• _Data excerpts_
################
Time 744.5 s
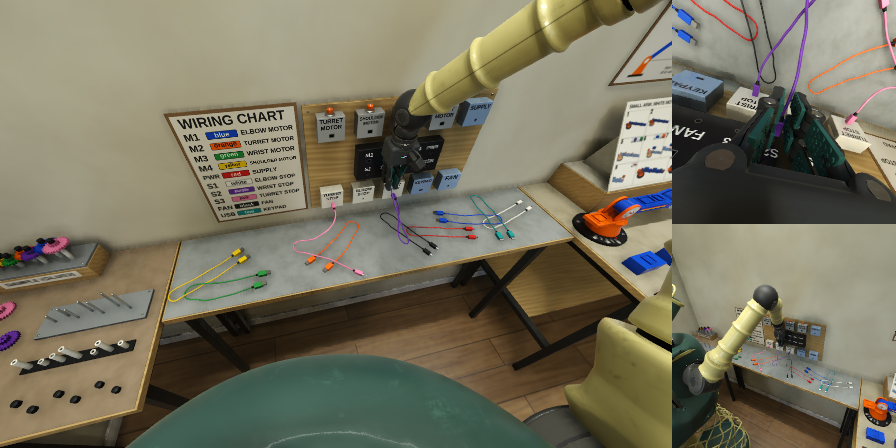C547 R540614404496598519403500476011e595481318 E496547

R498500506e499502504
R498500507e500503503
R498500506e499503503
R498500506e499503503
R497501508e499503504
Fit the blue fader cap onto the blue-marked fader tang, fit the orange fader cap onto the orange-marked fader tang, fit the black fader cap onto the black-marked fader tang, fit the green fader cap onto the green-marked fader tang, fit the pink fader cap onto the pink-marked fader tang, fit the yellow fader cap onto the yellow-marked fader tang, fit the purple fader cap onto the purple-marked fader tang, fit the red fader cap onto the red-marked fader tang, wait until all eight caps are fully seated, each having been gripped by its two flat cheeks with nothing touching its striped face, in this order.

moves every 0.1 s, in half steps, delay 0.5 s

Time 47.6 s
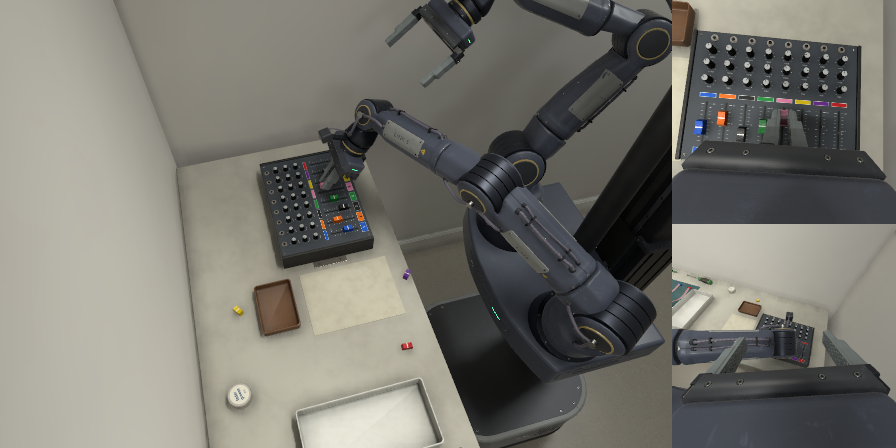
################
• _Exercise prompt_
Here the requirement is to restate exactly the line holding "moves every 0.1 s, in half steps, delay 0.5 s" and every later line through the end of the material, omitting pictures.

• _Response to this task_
moves every 0.1 s, in half steps, delay 0.5 s

Time 47.6 s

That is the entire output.